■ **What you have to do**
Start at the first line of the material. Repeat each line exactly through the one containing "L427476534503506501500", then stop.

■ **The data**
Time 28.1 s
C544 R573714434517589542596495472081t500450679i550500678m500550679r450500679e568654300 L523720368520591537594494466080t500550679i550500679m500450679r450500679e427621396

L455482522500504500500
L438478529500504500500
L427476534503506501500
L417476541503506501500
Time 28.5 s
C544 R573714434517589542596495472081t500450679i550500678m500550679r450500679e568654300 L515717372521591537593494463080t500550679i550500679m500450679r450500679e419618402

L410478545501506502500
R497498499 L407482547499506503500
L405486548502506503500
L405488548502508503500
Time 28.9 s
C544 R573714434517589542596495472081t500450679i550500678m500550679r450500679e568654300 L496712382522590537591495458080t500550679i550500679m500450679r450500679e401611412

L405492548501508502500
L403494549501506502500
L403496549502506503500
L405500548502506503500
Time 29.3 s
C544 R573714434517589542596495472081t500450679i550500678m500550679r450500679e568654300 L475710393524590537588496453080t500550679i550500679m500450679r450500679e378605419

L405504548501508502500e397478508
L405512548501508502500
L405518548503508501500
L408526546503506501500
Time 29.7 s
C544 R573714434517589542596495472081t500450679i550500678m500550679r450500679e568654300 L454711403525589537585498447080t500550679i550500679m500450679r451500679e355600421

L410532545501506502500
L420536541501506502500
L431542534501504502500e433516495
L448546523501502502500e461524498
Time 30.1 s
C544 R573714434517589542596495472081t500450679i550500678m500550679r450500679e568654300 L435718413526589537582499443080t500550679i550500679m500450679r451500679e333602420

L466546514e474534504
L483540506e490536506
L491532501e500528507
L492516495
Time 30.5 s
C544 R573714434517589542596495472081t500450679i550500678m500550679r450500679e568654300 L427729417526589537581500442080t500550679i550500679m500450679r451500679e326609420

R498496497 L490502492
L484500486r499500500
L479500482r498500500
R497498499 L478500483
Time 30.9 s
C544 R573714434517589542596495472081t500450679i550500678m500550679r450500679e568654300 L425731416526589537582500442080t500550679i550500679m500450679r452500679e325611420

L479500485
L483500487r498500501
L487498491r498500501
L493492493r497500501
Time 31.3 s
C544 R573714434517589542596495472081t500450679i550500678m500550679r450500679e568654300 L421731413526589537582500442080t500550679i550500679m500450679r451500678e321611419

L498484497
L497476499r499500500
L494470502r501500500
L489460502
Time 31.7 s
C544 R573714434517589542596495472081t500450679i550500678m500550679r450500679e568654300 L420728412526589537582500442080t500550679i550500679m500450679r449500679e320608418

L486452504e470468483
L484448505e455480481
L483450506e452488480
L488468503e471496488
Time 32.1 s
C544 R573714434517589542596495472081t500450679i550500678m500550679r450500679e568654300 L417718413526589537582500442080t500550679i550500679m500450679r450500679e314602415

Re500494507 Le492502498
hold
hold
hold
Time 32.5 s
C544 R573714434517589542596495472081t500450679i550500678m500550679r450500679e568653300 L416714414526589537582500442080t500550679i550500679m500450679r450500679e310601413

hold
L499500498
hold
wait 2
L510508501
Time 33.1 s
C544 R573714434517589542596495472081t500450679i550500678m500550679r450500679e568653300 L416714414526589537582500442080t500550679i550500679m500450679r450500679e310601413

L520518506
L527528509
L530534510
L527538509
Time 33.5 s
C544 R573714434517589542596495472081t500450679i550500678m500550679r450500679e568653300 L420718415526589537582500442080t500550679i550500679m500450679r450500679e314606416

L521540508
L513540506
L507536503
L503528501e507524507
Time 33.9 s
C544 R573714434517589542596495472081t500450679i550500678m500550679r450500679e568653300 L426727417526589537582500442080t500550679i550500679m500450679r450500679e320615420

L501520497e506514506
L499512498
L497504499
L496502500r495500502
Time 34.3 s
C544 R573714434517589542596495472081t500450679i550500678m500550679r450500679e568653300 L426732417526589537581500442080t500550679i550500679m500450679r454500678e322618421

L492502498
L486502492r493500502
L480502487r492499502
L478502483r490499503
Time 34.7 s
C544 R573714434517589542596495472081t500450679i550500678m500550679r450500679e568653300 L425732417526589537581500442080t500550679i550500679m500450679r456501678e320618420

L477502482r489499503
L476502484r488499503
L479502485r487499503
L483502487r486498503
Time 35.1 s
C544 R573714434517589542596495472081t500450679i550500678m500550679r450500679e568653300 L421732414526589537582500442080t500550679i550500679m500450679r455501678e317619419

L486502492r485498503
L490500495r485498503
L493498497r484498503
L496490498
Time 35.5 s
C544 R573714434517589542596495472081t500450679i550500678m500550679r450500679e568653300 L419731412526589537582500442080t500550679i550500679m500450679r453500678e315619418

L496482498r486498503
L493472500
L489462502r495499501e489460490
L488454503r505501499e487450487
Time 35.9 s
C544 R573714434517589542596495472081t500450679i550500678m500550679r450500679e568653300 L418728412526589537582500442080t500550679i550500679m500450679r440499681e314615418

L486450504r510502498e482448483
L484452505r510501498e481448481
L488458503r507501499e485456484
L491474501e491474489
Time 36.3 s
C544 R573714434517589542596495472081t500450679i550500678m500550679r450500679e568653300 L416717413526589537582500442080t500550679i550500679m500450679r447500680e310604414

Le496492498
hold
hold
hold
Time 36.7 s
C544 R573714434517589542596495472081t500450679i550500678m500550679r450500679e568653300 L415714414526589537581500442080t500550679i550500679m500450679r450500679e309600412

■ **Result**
Time 28.1 s
C544 R573714434517589542596495472081t500450679i550500678m500550679r450500679e568654300 L523720368520591537594494466080t500550679i550500679m500450679r450500679e427621396

L455482522500504500500
L438478529500504500500
L427476534503506501500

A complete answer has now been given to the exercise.